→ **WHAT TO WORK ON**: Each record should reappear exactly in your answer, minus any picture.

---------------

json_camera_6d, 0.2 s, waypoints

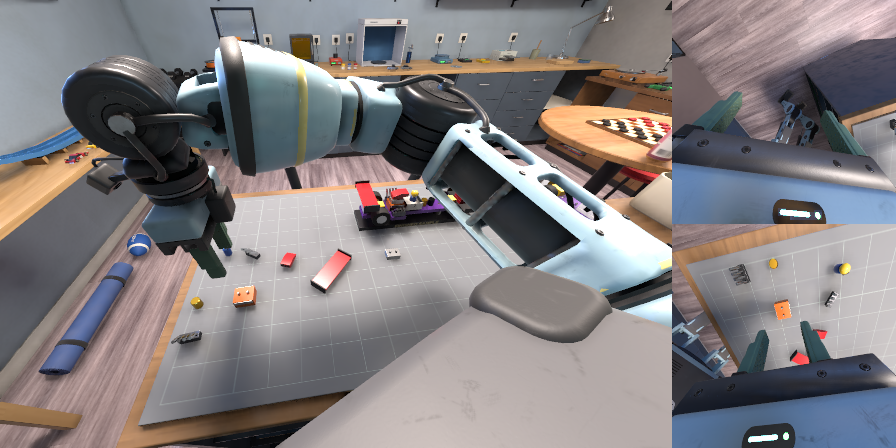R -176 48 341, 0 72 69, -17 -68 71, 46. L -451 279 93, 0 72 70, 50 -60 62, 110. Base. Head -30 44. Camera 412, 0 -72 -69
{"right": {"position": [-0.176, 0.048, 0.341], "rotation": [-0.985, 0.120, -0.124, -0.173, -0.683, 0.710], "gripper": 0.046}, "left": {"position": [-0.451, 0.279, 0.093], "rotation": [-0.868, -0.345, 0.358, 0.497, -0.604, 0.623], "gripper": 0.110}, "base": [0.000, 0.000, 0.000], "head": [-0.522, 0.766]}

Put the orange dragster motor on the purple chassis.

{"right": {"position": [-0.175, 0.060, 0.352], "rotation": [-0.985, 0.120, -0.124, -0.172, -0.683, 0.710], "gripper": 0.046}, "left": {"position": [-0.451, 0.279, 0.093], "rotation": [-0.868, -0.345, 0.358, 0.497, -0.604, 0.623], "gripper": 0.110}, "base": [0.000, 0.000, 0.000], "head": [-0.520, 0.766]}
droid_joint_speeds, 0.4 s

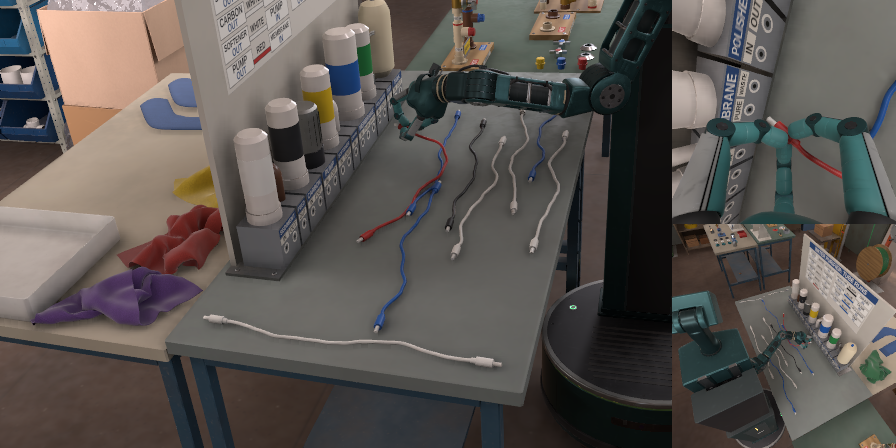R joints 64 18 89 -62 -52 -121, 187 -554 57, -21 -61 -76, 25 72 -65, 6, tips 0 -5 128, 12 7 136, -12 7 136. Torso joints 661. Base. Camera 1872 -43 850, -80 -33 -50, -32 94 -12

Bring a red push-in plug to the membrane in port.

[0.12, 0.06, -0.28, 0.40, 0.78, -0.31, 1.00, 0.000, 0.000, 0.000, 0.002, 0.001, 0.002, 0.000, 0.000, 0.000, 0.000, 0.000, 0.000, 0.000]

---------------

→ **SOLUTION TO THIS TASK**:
json_camera_6d, 0.2 s, waypoints

R -176 48 341, 0 72 69, -17 -68 71, 46. L -451 279 93, 0 72 70, 50 -60 62, 110. Base. Head -30 44. Camera 412, 0 -72 -69
{"right": {"position": [-0.176, 0.048, 0.341], "rotation": [-0.985, 0.120, -0.124, -0.173, -0.683, 0.710], "gripper": 0.046}, "left": {"position": [-0.451, 0.279, 0.093], "rotation": [-0.868, -0.345, 0.358, 0.497, -0.604, 0.623], "gripper": 0.110}, "base": [0.000, 0.000, 0.000], "head": [-0.522, 0.766]}

Put the orange dragster motor on the purple chassis.

{"right": {"position": [-0.175, 0.060, 0.352], "rotation": [-0.985, 0.120, -0.124, -0.172, -0.683, 0.710], "gripper": 0.046}, "left": {"position": [-0.451, 0.279, 0.093], "rotation": [-0.868, -0.345, 0.358, 0.497, -0.604, 0.623], "gripper": 0.110}, "base": [0.000, 0.000, 0.000], "head": [-0.520, 0.766]}
droid_joint_speeds, 0.4 s

R joints 64 18 89 -62 -52 -121, 187 -554 57, -21 -61 -76, 25 72 -65, 6, tips 0 -5 128, 12 7 136, -12 7 136. Torso joints 661. Base. Camera 1872 -43 850, -80 -33 -50, -32 94 -12

Bring a red push-in plug to the membrane in port.

[0.12, 0.06, -0.28, 0.40, 0.78, -0.31, 1.00, 0.000, 0.000, 0.000, 0.002, 0.001, 0.002, 0.000, 0.000, 0.000, 0.000, 0.000, 0.000, 0.000]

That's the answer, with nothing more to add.